Republicans have seized on Obama's veto threats and speeches as a setup for a shutdown. "The president wants to raise taxes so he can do more stimulus spending," House Speaker John Boehner of Ohio said this week. "And the fact is, it's his sequester, and if we're going to get rid of his sequester, we're going to have to look for smarter spending cuts in order to do that."
Congressional Democrats say they and the White House are preparing for a bigger clash in September.
"I think they're in a position, and I'm urging my House members to be in a position, of a much stronger, less flexible agreement with policies that we believe undermine the operations of our government, our national security and our creditworthiness," said House Minority Whip Steny Hoyer of Maryland.
Several Democrats suggested that they might accept an interim spending measure to keep the government open into November, delaying the fight until just around the time of another looming deadline: raising the statutory limit on federal borrowing. The exact deadline has not been determined by the Treasury Department, but the Congressional Budget Office recently estimated it would come in October or November.
Republicans are insisting they will demand additional spending cuts in exchange for agreeing to raise the debt limit, while Obama and Democrats say the nation's creditworthiness cannot be subject to negotiation.
The president maintained the same position on that issue at the beginning of the year, and Republicans ultimately folded by agreeing to suspend the debt limit for several months. It is not clear whether they will acquiesce again.
The choice about how hard to fight Republicans over sequestration in September tugs at two competing impulses for the president. One is to avoid brinkmanship that could endanger the economy or unravel government operations. The other is to try to force an end to spending cuts that represent the opposite of his core second-term vision.
Deciding to escalate the confrontation with Congress over the budget would be a break from the president's approach earlier this year. In March, he signed a budget resolution that continued to fund the government through Sept. 30 without forcing a fight over the sequestration cuts. Several weeks later, he agreed to move around money to cancel furloughs at the Federal Aviation Administration to eliminate flight delays, angering congressional Democrats who wanted broader negotiations.
Administration officials said that they had no choice because Senate leaders said that Congress probably would override any veto.
Congressional Democrats, led by Rep.
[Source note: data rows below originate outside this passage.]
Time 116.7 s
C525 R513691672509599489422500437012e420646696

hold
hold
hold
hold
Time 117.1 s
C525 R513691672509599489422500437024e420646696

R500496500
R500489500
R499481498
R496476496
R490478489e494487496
Chris Van Hollen of Maryland, told White House Chief of Staff Denis McDonough after the FAA episode that the administration had to send a much clearer signal about its intentions.
In recent weeks, Obama has been issuing a fusillade of veto threats and signaling that he will not sign bills that do not support his priorities.
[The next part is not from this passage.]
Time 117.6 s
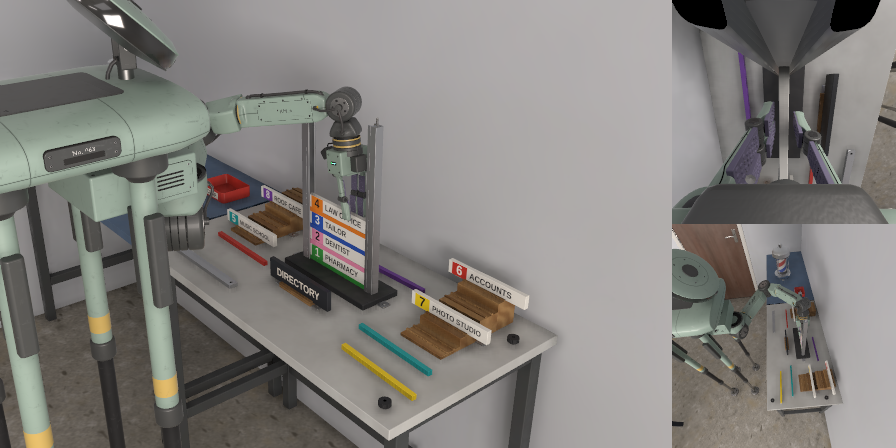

In a Thursday letter to Van Hollen, ranking Democrat on the House Budget Committee, the Congressional Budget Office said canceling sequestration cuts in 2014 would create 900,000 jobs.
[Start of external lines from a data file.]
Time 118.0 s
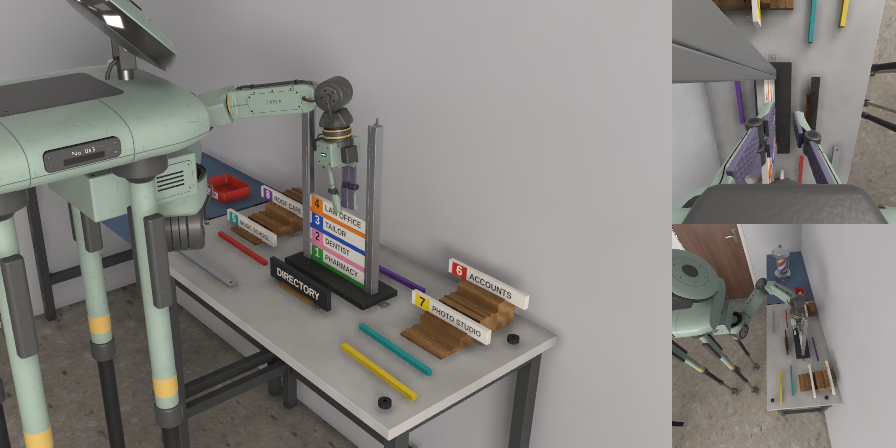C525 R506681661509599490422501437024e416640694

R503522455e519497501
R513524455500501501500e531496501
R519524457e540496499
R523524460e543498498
"There's a real cost to keeping the sequester in place," Van Hollen said in an interview, but he added that the options Democrats will consider in September will depend on public response.
"There is evidence that the pressure from the sequester is continuing to build," he said. "I think the viable options will depend in part on what the public mood is at the time."
There is little time for Congress to work out its differences. Lawmakers will leave for August recess next week and will not return until Sept. 9. Obama will spend a week in August on Martha's Vineyard, Mass., and will be at a summit in Russia in early September.
That leaves only two weeks for both sides to reach a budget agreement upon their return. Some lawmakers are considering a short-term extension of budget funding to gain additional flexibility.